Posted by jesse 7 years ago ( 28-Feb-2007 00:08:05 )

You look like your some sort of magician or sorcerer in that thing! Its swwweeeet!

Posted by kamikasee 7 years ago ( 20-Mar-2007 19:50:46 )

I like it.

Just so you know, you would probably find an improvement if you put a current-limiting resistor in series with the LEDs. Without the current limiting resistor, the connection through the LEDs is basically a short-circuit, and the high current causes a lot of energy to be expended in the LED. Some of this goes as light, but most of it goes as heat, and when the semiconductor gets too hot, you "let the magic smoke out" (that's a technical term :). The larger the resistor you use, the less current flows. This reduces the brightness of the LEDs, but could also extend your battery life.

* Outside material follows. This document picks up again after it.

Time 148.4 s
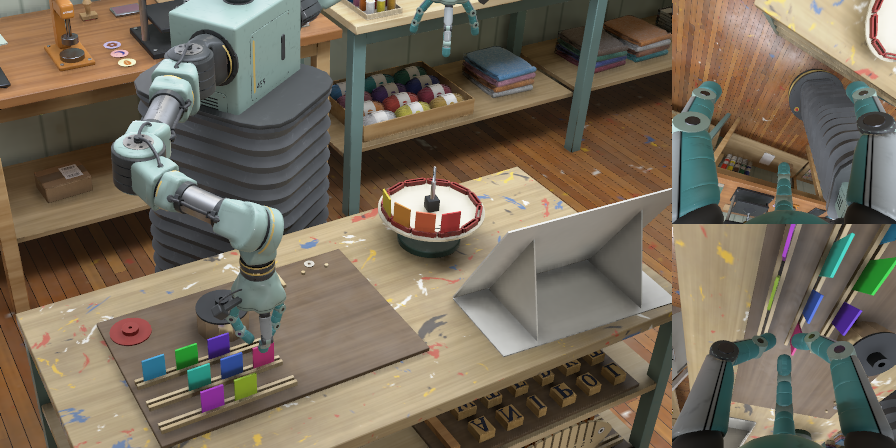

If you're not EE minded, this link might help:
http://home.cogeco.ca/~rpaisley4/LEDcalc.html

Still, it's a very cool hack.

Posted by natetrue 7 years ago ( 20-Mar-2007 19:57:20 )

Hi kamikasee,

That's a good point. The lights do seem to heat up a bit (but nowhere near the smokeout point), and some of them have started flickering (which is perhaps the first step toward failure). I put a 10-ohm resistor in series with each cuff light and it seems to have stopped the flickering. Though the brightness is maybe 70% of what it used to be. I'm not sure whether I'm satistfied with that.

Posted by natetrue 7 years ago ( 20-Mar-2007 21:46:51 )

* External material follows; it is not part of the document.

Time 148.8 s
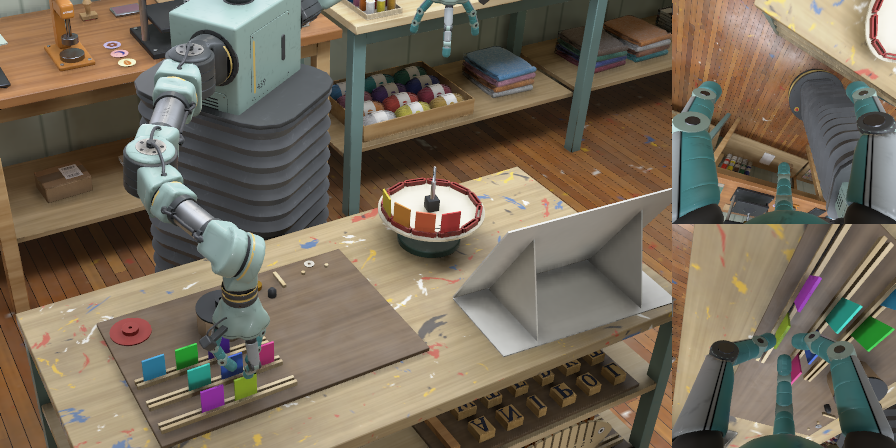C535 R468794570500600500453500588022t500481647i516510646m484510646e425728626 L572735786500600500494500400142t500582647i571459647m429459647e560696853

Looks like 5 ohms gets me what I want with my rechargeable Li-ion battery, but that's only 4.2 volts max. I think 10 ohms will work best for the 4.5v of alkaline batteries. That will be what's included in the kits.

This comment was edited at 2007-03-20 21:47:42


Posted by natetrue 7 years ago ( 26-Mar-2007 17:39:13 )

I should mention that if you put these lights in your jacket that you shouldn't try to get through airport security with it on. Put it in your checked baggage!